Otherwise, she must seek consent from the defendant or leave from the court. The latter “should

[be] freely give[n] . . . when justice so requires.” Fed. R. Civ. P. 15(a)(2). In deciding whether

to grant leave to file an amended complaint, courts may consider “undue delay, bad faith or

dilatory motive on the part of the movant, repeated failure to cure deficiencies by amendments

previously allowed, undue prejudice to the opposing party by virtue of allowance of the

amendment, futility of amendment, etc.” Foman v. Davis, 371 U.S. 178, 182 (1962). In this

Circuit, “it is an abuse of discretion to deny leave to amend unless there is sufficient reason.”
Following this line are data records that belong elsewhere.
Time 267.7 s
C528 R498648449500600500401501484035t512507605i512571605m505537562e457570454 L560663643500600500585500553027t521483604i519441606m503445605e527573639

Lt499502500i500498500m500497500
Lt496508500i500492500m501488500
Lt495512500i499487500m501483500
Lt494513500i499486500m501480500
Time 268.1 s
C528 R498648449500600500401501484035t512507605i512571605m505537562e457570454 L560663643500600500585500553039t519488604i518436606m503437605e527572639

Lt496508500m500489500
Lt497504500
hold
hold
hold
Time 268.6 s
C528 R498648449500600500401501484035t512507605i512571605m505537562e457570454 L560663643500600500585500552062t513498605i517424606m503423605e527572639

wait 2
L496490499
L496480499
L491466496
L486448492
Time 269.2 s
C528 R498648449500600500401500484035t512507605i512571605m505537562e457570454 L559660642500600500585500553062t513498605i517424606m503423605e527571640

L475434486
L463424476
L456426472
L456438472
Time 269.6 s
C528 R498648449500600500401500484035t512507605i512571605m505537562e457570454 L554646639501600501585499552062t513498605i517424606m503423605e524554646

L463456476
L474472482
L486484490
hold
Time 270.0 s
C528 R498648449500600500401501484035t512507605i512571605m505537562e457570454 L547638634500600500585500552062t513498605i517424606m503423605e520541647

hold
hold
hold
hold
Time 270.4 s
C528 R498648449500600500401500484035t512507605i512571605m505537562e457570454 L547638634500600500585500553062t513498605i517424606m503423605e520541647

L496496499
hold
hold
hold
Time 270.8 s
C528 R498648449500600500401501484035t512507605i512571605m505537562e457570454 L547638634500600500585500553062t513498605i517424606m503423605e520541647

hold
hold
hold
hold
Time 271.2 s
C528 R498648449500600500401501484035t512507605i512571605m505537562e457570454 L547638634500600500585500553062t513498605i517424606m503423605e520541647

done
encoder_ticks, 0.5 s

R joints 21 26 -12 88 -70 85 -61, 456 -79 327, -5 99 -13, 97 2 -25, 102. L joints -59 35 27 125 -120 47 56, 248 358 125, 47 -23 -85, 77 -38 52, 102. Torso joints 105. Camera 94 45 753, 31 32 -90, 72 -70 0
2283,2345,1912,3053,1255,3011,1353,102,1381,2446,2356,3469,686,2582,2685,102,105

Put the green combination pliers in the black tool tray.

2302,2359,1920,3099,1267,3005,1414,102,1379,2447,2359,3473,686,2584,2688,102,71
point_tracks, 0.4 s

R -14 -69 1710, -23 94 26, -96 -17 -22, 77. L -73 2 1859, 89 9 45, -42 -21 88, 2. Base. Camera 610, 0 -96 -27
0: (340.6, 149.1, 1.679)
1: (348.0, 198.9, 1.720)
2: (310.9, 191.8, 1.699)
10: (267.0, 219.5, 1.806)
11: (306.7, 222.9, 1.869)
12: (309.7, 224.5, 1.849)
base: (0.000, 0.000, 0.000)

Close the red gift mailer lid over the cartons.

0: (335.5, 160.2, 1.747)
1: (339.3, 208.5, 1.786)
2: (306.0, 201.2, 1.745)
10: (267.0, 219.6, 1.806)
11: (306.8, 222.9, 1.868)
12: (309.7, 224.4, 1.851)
Firestone v. Firestone, 76 F.3d 1205, 1208 (D.C. Cir. 1996). Under Rule 15, furthermore, “the

non-movant generally carries the burden in persuading the court to deny leave to amend.”

Nwachukwu v. Karl, 222 F.R.D. 208, 211 (D.D.C. 2004).

It is clear, however, that amendment should not be permitted if it would be futile. In

other words, if the amendment is facially infirm, courts need not grant leave. See In re Interbank

Funding Corp. Sec. Litig., 629 F.3d 213, 218 (D.C. Cir.